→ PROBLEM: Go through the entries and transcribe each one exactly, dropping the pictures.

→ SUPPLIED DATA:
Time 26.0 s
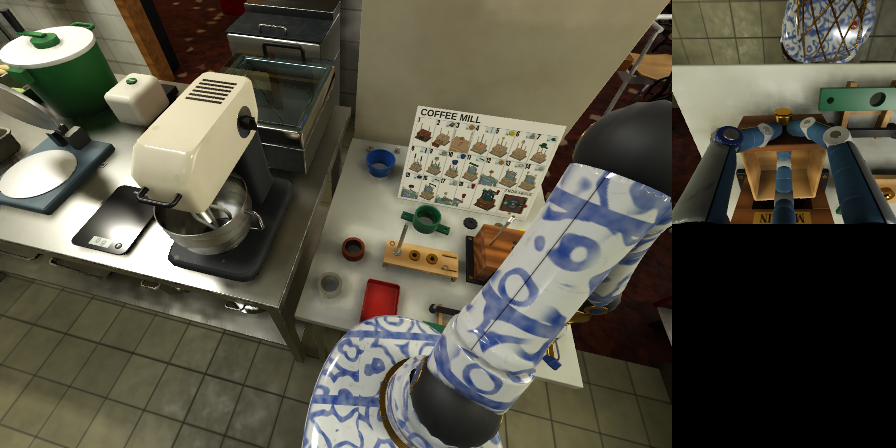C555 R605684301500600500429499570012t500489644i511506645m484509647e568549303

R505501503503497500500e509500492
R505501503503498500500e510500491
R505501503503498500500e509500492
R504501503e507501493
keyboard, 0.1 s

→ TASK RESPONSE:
Time 26.0 s
C555 R605684301500600500429499570012t500489644i511506645m484509647e568549303

R505501503503497500500e509500492
R505501503503498500500e510500491
R505501503503498500500e509500492
R504501503e507501493
keyboard, 0.1 s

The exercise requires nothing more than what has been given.